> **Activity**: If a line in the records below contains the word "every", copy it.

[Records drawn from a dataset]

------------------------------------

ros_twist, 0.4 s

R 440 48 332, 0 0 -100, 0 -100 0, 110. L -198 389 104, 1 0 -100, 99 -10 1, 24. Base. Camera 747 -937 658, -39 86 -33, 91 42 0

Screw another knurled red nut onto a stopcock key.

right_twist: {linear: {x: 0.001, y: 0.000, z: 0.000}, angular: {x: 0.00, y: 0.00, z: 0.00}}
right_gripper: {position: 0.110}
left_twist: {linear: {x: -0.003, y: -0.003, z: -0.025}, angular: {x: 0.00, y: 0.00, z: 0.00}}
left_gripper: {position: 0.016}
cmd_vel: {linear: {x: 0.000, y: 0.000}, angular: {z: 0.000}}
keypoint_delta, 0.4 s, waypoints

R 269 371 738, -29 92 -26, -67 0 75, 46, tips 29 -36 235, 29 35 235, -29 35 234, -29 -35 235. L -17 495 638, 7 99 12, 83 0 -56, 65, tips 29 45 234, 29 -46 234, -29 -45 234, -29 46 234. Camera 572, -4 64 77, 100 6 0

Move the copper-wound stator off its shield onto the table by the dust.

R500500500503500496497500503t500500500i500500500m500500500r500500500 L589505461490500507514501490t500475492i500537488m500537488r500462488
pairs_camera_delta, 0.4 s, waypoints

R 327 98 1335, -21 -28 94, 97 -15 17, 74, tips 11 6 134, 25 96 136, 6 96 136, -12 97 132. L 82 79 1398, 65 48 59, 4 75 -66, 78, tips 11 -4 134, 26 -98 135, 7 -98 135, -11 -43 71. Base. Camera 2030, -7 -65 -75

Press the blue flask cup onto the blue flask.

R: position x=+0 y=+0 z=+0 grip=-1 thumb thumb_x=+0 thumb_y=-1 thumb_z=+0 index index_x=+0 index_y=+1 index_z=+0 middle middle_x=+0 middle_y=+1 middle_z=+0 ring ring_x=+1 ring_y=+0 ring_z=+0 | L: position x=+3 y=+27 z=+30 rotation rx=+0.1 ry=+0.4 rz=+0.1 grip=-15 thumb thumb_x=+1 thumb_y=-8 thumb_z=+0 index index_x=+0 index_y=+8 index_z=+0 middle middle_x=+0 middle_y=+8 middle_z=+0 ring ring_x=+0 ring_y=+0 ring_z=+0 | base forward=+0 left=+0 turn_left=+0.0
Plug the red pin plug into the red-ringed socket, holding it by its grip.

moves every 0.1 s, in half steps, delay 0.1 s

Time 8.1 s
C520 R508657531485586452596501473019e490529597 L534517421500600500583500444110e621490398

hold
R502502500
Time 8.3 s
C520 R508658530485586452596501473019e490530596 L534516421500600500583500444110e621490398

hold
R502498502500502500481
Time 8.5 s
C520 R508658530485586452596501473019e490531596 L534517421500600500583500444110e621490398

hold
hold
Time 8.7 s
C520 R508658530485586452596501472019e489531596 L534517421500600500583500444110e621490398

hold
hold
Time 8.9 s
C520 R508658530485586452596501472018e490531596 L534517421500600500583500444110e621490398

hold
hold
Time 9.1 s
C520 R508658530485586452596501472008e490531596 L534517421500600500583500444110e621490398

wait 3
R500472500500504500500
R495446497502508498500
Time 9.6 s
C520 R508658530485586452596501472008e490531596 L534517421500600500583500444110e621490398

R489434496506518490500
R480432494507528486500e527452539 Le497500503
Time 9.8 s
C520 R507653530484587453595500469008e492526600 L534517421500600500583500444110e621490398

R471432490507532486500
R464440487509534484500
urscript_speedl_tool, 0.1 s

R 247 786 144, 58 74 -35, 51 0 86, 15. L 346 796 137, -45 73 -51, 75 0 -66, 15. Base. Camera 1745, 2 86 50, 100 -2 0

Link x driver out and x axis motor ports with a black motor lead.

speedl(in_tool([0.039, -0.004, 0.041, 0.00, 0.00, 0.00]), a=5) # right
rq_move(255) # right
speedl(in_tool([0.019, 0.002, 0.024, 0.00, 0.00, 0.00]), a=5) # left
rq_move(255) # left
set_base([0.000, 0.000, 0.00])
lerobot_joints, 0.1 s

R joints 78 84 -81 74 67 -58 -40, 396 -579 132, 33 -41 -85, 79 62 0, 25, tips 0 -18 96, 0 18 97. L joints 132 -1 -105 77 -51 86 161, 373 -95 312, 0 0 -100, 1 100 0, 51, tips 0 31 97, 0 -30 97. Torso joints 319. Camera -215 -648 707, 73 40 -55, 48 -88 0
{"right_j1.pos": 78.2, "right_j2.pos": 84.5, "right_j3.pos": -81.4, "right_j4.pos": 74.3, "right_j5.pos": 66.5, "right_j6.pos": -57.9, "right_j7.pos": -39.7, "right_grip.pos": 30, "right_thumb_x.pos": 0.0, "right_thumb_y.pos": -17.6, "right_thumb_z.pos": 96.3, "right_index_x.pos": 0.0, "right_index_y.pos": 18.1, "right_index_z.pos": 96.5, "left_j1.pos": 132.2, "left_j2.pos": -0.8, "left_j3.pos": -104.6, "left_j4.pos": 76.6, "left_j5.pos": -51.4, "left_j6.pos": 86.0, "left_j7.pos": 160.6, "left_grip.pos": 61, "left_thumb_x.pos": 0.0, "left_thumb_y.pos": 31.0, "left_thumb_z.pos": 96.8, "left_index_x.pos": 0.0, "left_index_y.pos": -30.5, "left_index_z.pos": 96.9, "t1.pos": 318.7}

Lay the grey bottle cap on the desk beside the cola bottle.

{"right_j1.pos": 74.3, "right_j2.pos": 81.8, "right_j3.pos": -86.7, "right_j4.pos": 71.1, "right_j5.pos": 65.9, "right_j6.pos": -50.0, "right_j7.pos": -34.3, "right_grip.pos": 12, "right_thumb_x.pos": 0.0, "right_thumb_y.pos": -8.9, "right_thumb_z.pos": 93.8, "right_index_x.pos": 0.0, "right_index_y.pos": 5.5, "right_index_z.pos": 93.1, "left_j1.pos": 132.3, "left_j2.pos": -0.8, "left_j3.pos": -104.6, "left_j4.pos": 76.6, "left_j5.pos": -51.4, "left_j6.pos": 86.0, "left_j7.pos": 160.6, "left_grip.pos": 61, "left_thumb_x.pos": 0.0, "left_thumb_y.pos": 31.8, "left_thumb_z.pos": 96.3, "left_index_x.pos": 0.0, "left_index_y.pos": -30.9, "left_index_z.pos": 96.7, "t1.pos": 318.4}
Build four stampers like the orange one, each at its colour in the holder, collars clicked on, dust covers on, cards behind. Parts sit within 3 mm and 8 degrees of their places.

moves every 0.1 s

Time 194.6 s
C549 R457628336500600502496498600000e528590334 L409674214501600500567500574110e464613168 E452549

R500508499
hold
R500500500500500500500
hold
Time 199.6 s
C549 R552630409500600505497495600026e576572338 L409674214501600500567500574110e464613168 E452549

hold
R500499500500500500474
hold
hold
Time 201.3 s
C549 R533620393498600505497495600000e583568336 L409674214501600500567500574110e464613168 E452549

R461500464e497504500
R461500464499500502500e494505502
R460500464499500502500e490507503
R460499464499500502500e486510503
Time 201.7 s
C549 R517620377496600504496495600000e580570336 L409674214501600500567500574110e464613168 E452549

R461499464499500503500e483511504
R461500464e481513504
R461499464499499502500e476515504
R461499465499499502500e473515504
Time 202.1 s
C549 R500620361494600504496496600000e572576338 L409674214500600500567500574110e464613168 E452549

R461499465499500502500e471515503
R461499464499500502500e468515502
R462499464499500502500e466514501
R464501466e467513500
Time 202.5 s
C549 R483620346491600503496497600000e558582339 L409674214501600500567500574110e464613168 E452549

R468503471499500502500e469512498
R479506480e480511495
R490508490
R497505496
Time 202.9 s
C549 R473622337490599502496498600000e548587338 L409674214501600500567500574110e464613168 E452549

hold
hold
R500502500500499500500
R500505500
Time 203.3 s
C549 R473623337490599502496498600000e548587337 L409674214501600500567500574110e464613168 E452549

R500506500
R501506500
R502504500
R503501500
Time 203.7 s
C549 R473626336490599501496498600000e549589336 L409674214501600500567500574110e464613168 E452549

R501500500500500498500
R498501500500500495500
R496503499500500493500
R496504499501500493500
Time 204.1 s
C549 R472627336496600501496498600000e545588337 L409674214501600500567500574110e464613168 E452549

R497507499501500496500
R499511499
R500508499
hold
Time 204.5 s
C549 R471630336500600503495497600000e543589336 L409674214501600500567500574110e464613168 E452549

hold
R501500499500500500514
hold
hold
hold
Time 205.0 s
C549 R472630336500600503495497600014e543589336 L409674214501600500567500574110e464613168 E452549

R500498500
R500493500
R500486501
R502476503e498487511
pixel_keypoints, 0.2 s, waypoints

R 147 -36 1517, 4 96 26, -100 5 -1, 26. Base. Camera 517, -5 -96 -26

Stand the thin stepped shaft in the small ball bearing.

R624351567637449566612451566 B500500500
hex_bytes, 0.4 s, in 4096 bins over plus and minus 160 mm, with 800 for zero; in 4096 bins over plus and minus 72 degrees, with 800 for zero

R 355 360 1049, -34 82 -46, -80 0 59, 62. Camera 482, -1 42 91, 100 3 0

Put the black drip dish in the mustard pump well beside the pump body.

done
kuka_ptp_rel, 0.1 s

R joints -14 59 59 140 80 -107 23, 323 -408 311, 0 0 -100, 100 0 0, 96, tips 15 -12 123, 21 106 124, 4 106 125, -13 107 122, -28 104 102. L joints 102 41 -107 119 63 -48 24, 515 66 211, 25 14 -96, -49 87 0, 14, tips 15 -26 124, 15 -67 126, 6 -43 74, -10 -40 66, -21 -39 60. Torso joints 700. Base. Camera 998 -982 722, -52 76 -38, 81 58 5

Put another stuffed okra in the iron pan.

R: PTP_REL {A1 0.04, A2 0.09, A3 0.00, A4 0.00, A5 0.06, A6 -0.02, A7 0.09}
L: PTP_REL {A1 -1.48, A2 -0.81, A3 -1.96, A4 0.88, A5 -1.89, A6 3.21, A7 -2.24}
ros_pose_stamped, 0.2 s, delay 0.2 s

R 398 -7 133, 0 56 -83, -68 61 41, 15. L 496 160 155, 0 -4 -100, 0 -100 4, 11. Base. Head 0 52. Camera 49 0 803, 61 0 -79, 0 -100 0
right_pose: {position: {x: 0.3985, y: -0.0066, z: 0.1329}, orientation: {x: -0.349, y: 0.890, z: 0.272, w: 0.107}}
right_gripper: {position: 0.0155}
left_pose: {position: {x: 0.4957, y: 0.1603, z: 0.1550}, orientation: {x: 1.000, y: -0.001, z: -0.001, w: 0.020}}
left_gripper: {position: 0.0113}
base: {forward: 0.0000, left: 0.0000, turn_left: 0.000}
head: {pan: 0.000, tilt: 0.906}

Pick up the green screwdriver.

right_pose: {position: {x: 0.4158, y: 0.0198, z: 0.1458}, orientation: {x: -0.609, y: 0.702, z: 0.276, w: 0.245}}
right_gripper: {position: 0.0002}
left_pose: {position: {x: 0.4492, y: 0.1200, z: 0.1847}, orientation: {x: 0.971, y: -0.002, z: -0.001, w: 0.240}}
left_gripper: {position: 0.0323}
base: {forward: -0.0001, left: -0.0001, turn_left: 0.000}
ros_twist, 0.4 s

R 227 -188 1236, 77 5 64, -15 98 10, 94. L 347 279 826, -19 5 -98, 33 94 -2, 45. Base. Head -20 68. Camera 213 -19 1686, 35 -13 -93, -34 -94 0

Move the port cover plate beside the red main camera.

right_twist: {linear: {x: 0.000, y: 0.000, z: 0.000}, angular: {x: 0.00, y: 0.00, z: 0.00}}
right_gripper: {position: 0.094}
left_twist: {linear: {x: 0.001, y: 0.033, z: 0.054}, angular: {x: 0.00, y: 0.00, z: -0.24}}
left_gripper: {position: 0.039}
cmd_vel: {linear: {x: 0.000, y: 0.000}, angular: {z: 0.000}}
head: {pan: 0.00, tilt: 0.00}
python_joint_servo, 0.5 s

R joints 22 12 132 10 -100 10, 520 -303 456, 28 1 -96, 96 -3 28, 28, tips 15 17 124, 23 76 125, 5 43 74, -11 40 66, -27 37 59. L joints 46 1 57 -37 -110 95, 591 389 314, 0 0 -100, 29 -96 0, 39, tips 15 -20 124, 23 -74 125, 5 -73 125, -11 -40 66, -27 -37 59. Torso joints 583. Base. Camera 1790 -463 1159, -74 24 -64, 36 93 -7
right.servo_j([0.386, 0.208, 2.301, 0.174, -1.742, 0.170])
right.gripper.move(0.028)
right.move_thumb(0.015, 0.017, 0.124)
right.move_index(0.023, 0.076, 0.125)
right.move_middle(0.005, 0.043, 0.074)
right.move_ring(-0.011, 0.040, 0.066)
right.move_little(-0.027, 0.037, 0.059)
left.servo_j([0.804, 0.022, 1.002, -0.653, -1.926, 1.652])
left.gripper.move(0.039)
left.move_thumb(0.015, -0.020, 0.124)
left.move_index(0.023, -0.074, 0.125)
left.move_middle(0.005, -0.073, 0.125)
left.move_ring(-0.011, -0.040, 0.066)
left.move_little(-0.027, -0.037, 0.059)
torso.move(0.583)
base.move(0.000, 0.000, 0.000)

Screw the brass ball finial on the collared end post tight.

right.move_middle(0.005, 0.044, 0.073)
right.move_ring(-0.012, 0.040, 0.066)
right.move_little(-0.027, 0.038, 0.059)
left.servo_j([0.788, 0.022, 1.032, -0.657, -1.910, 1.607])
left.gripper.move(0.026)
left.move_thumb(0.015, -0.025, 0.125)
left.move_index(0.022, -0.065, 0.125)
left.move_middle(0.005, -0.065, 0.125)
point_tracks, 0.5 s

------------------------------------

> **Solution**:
moves every 0.1 s, in half steps, delay 0.1 s
moves every 0.1 s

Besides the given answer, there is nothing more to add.